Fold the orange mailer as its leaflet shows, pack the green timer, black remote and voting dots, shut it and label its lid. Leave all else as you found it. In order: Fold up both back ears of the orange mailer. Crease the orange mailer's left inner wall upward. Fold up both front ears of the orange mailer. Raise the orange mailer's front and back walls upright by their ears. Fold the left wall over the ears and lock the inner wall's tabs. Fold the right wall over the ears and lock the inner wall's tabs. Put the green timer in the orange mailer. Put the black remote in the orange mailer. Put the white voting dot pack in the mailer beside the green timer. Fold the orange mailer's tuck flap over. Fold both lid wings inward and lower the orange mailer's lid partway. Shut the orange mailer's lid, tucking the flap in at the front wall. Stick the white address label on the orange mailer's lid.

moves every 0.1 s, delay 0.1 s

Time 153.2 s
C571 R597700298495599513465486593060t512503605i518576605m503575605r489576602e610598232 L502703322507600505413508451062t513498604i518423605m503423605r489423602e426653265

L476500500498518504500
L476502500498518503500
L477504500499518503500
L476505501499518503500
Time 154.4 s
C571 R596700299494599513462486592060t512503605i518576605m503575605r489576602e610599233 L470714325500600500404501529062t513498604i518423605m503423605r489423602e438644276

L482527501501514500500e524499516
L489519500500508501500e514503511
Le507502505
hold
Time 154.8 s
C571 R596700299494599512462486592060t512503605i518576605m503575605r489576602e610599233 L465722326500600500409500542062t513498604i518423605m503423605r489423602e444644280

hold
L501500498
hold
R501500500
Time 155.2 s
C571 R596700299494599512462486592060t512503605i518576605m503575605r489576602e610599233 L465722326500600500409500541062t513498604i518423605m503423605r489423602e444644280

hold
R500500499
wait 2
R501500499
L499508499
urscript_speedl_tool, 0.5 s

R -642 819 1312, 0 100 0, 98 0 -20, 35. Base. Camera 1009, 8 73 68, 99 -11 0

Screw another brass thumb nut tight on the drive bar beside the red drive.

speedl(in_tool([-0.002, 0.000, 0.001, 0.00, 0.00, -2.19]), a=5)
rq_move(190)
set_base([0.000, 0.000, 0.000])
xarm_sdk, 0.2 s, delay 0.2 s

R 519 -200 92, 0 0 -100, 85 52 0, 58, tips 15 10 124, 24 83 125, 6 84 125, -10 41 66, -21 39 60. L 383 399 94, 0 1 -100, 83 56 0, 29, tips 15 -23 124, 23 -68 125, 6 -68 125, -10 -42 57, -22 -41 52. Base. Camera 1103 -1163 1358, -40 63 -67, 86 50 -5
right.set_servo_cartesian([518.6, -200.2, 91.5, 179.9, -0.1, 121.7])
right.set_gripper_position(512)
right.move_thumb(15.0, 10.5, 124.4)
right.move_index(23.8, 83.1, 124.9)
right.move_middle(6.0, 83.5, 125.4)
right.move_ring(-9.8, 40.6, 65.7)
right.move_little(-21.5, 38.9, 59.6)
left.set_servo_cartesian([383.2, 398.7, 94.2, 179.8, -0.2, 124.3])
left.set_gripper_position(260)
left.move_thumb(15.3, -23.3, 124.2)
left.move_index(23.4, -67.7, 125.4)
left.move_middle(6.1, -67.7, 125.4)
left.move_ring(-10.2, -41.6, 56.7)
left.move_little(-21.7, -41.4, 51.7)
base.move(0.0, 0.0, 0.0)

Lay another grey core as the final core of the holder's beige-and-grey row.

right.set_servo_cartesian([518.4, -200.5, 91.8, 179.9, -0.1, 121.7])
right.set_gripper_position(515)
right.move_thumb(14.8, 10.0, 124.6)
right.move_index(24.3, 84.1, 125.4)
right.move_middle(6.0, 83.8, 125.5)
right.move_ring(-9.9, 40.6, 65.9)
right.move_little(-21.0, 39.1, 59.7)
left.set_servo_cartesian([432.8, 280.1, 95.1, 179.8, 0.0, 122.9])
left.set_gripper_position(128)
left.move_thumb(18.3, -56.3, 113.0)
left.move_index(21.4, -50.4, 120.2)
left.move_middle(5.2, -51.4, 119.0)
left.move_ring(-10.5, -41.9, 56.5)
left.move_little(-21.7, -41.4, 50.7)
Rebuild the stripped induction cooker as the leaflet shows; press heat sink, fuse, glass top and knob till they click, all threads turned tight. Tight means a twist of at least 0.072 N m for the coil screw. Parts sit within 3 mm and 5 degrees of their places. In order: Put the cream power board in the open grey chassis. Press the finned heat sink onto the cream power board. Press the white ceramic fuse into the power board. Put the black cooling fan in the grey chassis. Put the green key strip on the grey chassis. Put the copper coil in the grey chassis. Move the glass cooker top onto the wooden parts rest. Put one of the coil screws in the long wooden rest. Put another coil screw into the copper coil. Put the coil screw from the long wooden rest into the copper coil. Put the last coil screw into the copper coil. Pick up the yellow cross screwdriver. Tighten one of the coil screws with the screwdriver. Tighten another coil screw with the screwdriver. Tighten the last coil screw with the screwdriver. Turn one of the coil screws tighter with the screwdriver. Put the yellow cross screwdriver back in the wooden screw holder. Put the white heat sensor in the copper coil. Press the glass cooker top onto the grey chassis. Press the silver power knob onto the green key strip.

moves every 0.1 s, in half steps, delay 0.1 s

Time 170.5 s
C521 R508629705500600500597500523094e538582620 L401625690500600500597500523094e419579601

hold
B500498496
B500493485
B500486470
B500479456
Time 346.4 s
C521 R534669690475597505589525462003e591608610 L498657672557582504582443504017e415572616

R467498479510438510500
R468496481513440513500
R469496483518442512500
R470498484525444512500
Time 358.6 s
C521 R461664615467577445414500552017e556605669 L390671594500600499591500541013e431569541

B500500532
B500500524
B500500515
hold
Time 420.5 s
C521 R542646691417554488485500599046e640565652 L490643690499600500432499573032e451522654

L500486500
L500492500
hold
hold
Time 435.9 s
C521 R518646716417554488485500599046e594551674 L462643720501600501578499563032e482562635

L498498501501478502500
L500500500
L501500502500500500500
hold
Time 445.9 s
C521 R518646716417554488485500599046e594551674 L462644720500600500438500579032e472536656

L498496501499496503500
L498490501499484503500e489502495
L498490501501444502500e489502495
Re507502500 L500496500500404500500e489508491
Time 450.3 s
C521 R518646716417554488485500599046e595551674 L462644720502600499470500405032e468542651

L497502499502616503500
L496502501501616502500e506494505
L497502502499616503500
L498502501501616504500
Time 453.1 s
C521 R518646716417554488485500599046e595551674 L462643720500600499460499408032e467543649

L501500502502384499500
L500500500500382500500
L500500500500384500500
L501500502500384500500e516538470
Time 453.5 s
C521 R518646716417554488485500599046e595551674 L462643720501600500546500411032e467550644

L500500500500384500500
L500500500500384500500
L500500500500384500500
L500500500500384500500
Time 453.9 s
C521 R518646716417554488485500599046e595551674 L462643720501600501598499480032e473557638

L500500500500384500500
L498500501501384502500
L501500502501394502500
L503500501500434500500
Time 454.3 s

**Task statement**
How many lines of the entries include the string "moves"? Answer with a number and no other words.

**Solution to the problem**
2